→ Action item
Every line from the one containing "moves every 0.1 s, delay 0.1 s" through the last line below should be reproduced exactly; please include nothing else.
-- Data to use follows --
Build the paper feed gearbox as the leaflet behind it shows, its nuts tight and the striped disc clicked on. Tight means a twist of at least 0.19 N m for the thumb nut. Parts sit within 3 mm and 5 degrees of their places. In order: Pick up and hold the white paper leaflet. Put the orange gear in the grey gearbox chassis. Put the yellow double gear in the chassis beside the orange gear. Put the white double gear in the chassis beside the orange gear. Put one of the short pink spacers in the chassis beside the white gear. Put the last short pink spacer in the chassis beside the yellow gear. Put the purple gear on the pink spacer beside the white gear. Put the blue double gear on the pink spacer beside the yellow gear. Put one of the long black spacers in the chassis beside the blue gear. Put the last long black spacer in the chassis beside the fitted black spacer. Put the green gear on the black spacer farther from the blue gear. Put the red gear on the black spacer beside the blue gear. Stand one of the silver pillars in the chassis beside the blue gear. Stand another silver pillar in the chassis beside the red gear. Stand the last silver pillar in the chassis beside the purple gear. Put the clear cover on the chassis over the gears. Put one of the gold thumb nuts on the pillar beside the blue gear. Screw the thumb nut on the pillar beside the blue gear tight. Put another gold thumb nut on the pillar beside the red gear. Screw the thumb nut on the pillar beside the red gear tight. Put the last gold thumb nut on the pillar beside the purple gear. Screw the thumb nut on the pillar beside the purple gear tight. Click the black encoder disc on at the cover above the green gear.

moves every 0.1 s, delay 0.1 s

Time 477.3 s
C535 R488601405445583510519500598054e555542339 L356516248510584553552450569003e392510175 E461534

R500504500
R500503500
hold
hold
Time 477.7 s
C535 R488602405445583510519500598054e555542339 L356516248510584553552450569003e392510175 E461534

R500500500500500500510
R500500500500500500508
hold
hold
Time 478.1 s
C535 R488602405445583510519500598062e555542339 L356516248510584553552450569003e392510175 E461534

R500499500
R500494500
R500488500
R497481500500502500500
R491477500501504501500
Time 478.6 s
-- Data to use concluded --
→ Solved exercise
moves every 0.1 s, delay 0.1 s

Time 477.3 s
C535 R488601405445583510519500598054e555542339 L356516248510584553552450569003e392510175 E461534

R500504500
R500503500
hold
hold
Time 477.7 s
C535 R488602405445583510519500598054e555542339 L356516248510584553552450569003e392510175 E461534

R500500500500500500510
R500500500500500500508
hold
hold
Time 478.1 s
C535 R488602405445583510519500598062e555542339 L356516248510584553552450569003e392510175 E461534

R500499500
R500494500
R500488500
R497481500500502500500
R491477500501504501500
Time 478.6 s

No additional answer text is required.